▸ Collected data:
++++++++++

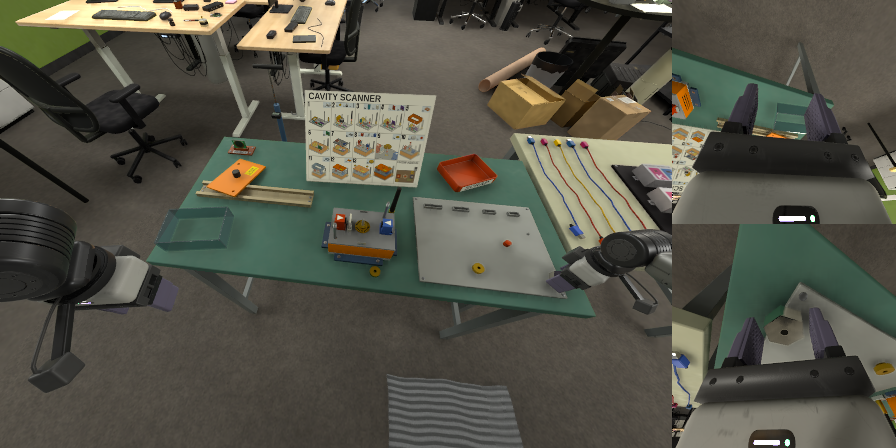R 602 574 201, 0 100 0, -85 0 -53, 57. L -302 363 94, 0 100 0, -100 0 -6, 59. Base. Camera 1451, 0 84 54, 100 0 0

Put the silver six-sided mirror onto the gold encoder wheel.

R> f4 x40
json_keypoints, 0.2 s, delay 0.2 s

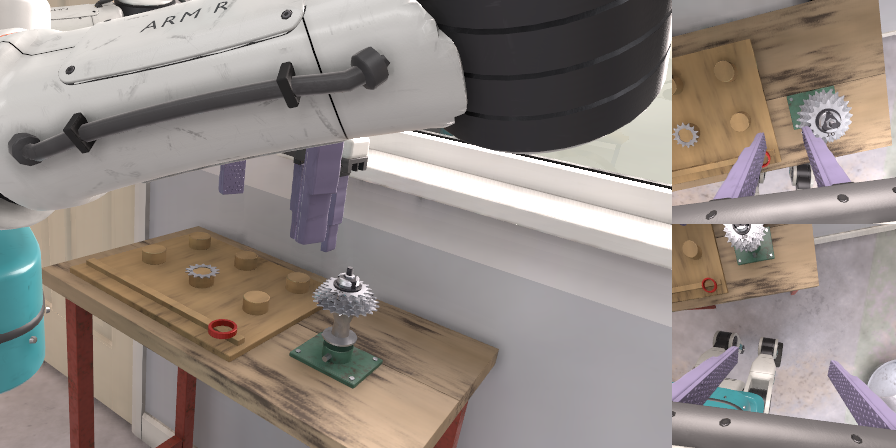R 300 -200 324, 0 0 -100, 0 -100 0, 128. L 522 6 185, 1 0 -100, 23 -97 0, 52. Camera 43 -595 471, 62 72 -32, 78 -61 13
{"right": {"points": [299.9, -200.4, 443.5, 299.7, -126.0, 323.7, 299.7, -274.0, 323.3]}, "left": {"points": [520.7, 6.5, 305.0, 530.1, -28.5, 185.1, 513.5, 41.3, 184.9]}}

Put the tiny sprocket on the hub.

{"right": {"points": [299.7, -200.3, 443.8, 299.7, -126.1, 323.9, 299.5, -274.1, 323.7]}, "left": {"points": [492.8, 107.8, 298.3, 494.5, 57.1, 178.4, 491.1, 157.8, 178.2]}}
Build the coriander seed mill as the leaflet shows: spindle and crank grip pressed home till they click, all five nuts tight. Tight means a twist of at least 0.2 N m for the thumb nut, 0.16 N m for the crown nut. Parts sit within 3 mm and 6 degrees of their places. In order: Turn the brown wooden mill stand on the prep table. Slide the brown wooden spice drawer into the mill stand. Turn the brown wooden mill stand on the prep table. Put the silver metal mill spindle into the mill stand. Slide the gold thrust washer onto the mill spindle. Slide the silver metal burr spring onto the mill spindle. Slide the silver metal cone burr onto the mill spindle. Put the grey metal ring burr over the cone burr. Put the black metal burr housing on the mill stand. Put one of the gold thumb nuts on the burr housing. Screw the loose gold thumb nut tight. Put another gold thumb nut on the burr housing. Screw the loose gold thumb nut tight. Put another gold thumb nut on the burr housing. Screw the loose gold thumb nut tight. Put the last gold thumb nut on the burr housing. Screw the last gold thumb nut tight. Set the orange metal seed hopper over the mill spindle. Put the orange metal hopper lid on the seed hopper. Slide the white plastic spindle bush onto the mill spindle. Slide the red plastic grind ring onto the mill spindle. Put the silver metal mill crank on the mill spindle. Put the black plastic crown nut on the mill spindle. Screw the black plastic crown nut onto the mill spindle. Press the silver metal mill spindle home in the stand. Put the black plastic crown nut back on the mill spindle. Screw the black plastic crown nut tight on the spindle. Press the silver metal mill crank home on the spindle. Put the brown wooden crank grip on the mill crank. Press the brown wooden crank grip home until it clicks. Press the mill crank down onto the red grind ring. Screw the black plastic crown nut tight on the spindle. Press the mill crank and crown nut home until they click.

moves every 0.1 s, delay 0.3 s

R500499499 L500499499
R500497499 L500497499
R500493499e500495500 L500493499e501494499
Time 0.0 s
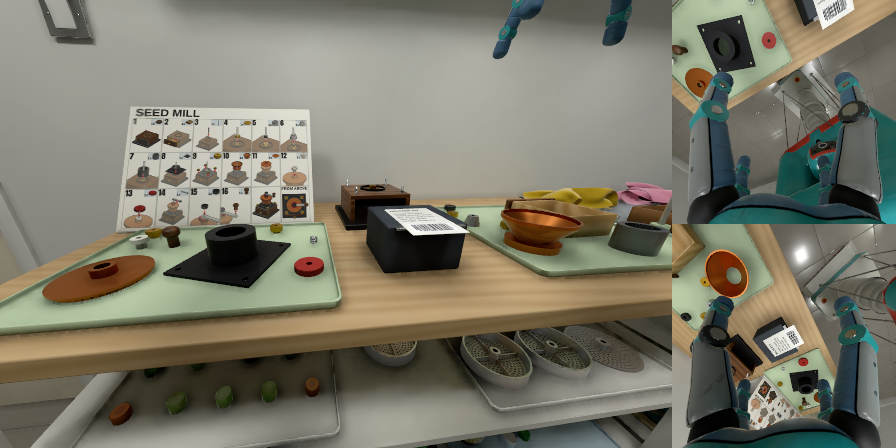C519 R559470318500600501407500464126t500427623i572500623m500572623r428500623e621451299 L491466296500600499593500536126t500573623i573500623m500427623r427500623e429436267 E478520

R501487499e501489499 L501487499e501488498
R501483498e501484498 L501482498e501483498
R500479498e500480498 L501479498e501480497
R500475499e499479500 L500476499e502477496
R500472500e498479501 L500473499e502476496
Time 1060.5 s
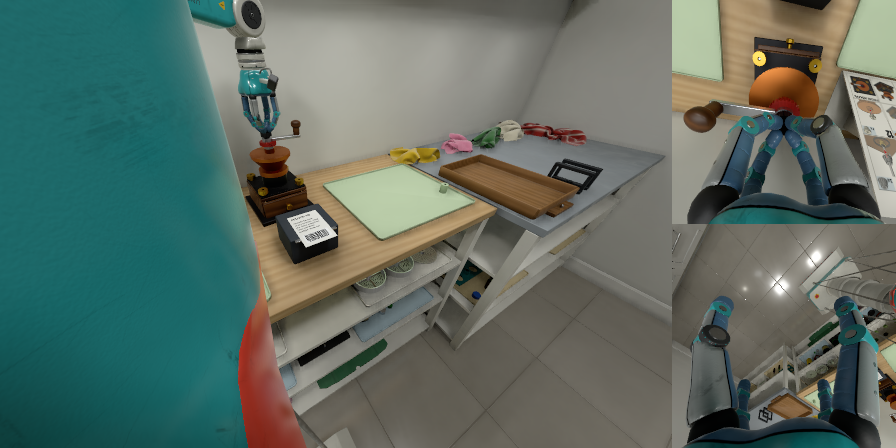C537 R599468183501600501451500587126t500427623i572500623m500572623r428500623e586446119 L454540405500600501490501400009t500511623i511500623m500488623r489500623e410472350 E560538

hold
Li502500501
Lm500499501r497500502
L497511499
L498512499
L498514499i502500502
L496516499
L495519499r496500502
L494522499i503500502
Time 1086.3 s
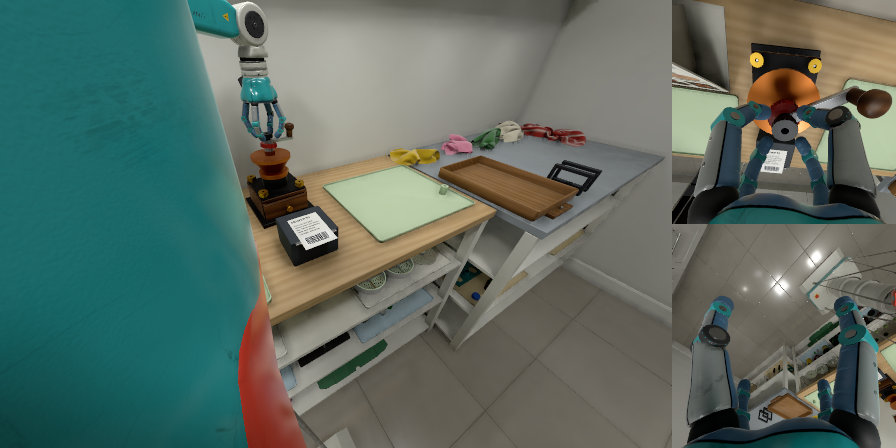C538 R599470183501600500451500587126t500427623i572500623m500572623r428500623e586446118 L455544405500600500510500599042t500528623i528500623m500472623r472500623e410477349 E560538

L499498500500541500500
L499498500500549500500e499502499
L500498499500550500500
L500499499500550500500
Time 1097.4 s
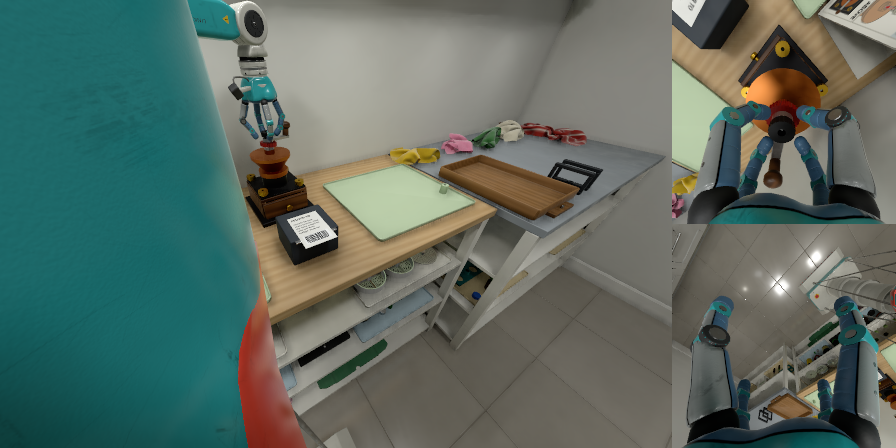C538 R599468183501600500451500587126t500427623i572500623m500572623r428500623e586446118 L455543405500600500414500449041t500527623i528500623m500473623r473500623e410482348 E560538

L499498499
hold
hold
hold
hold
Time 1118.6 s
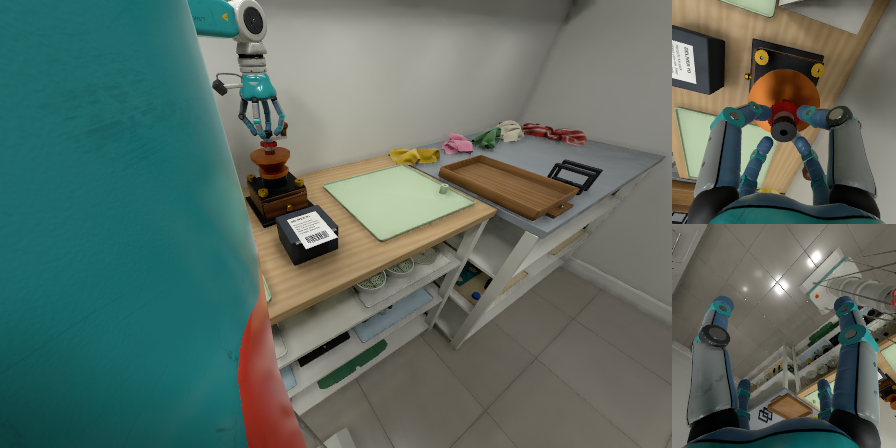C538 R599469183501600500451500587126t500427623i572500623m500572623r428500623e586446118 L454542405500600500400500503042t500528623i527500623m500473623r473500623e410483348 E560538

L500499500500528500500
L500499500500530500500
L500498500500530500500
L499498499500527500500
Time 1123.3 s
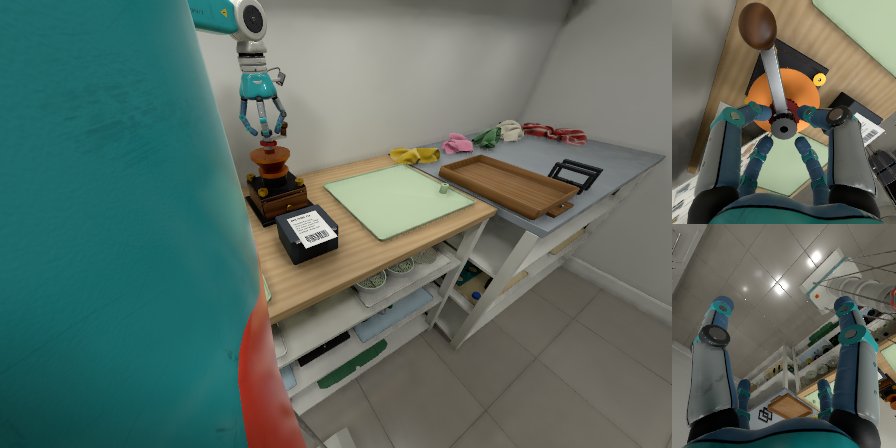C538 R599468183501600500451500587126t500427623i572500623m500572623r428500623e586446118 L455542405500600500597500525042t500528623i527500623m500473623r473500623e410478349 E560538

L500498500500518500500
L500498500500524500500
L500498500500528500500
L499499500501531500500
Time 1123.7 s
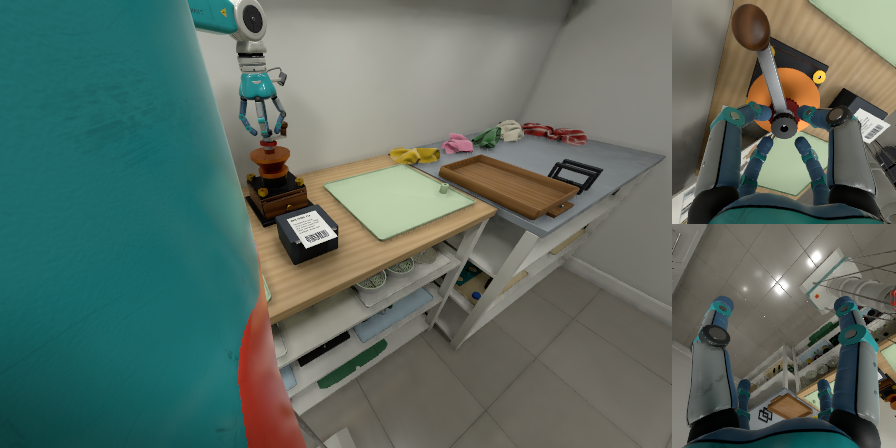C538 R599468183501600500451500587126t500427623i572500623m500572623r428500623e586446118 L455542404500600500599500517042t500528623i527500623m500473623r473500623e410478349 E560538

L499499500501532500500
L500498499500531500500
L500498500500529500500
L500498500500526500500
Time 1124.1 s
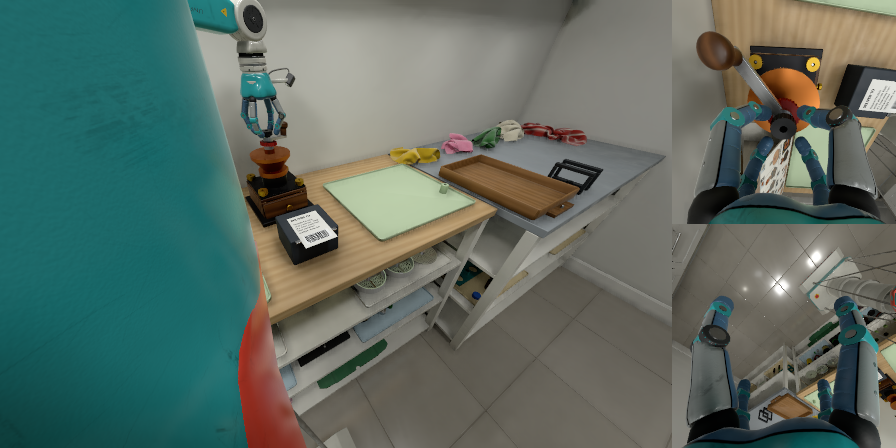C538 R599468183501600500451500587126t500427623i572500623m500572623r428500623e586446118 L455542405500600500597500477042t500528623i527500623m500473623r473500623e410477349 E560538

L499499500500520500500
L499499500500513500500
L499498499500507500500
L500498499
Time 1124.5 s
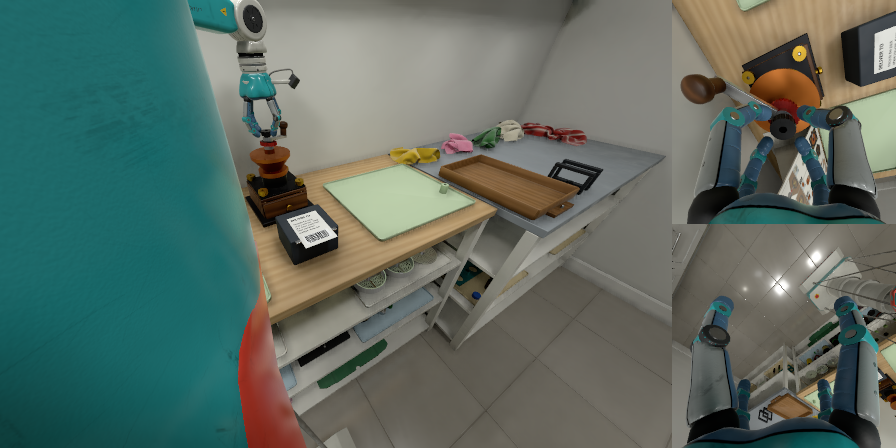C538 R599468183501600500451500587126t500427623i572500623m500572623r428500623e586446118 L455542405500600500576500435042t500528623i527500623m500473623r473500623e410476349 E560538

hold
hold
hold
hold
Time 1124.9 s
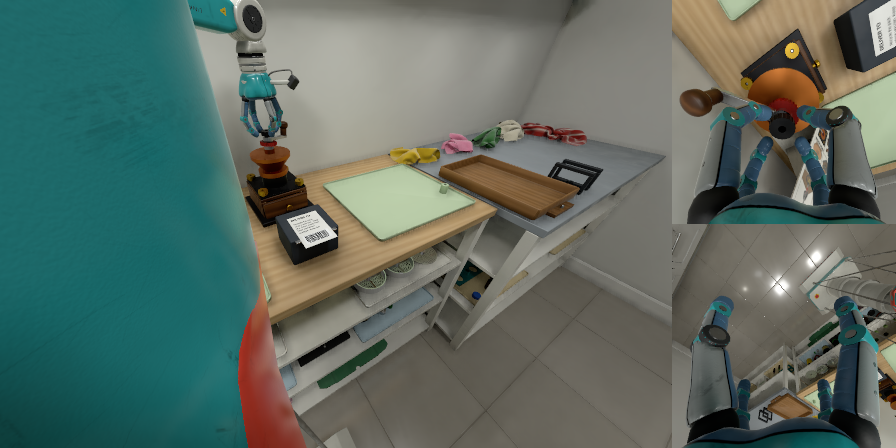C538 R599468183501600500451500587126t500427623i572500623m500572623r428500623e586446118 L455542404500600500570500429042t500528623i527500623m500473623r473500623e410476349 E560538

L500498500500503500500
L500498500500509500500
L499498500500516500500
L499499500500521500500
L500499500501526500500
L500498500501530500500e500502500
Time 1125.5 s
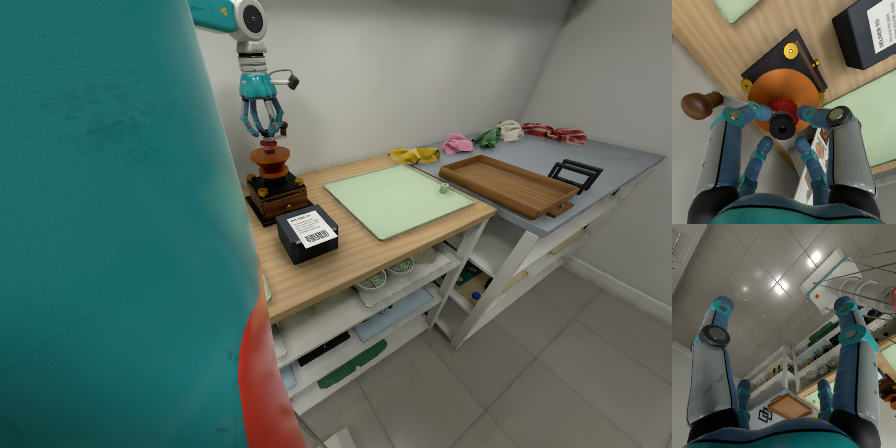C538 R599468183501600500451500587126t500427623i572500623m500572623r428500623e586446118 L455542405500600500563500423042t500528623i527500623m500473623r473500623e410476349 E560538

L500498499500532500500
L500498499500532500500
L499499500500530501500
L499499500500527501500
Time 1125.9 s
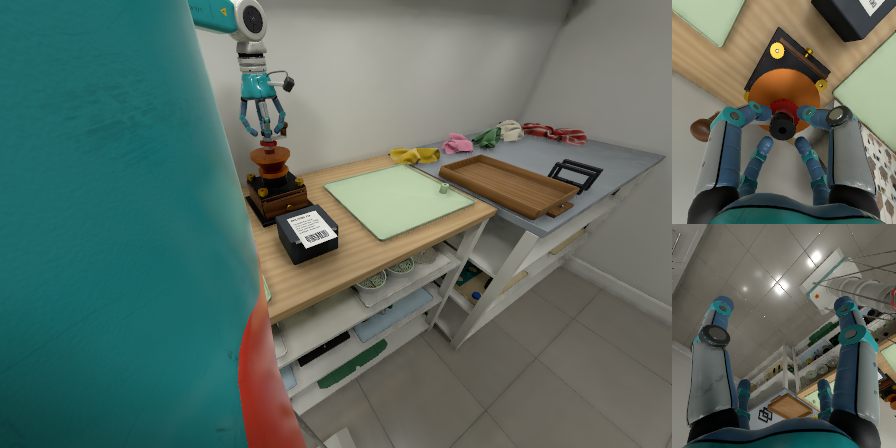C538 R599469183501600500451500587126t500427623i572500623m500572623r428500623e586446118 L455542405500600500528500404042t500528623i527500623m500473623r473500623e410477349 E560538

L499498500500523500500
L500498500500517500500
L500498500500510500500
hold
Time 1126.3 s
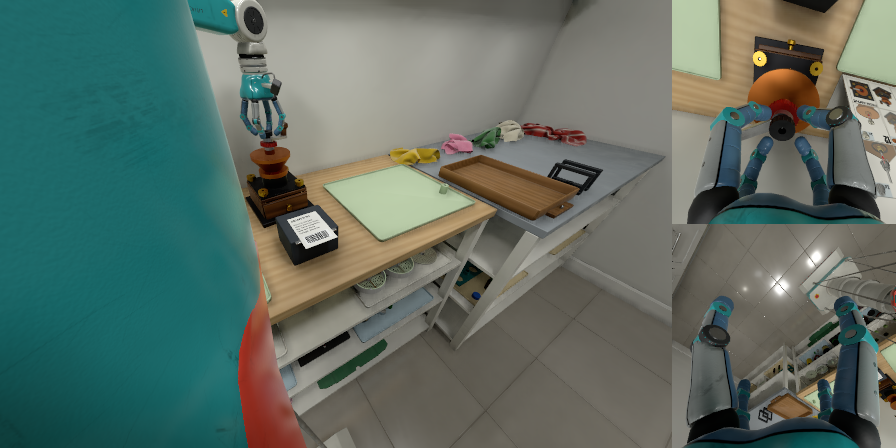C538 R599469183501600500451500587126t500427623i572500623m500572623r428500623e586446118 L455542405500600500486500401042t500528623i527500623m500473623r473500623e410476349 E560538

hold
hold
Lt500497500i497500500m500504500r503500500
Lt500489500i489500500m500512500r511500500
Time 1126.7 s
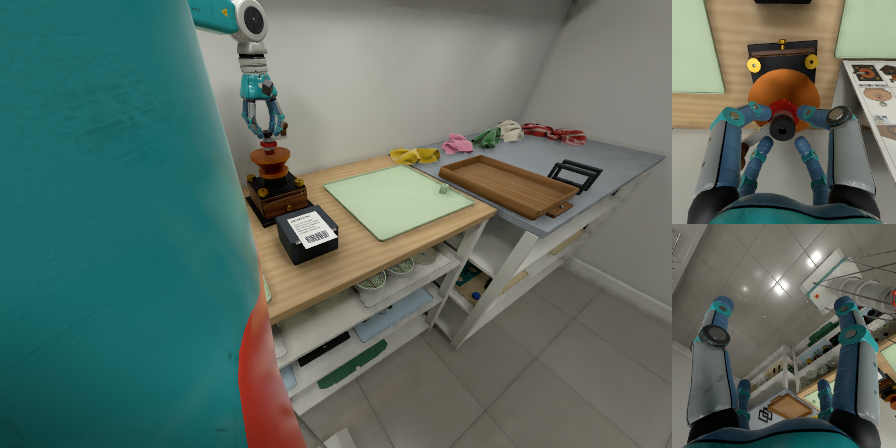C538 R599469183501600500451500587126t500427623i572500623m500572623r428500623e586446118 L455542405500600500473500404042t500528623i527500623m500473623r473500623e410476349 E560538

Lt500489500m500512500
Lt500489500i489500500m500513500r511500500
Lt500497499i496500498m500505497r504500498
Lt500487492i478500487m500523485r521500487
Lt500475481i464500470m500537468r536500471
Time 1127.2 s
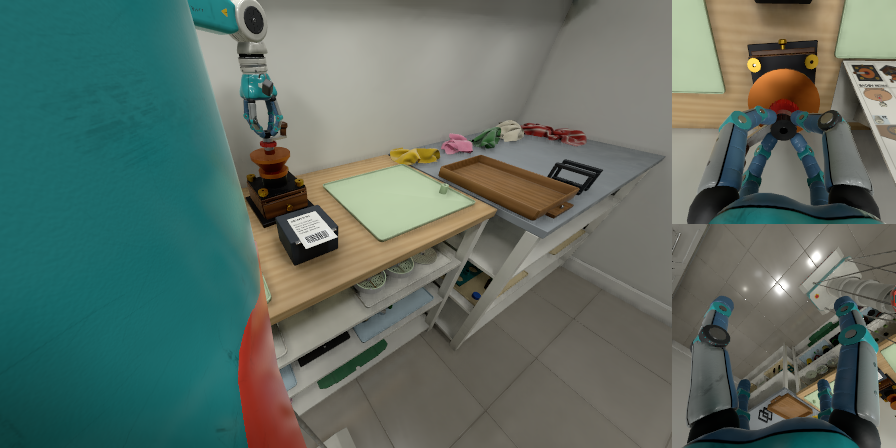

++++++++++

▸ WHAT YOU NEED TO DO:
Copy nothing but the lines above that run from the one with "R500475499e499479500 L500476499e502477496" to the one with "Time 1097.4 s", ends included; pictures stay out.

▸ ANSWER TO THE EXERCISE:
R500475499e499479500 L500476499e502477496
R500472500e498479501 L500473499e502476496
Time 1060.5 s
C537 R599468183501600501451500587126t500427623i572500623m500572623r428500623e586446119 L454540405500600501490501400009t500511623i511500623m500488623r489500623e410472350 E560538

hold
Li502500501
Lm500499501r497500502
L497511499
L498512499
L498514499i502500502
L496516499
L495519499r496500502
L494522499i503500502
Time 1086.3 s
C538 R599470183501600500451500587126t500427623i572500623m500572623r428500623e586446118 L455544405500600500510500599042t500528623i528500623m500472623r472500623e410477349 E560538

L499498500500541500500
L499498500500549500500e499502499
L500498499500550500500
L500499499500550500500
Time 1097.4 s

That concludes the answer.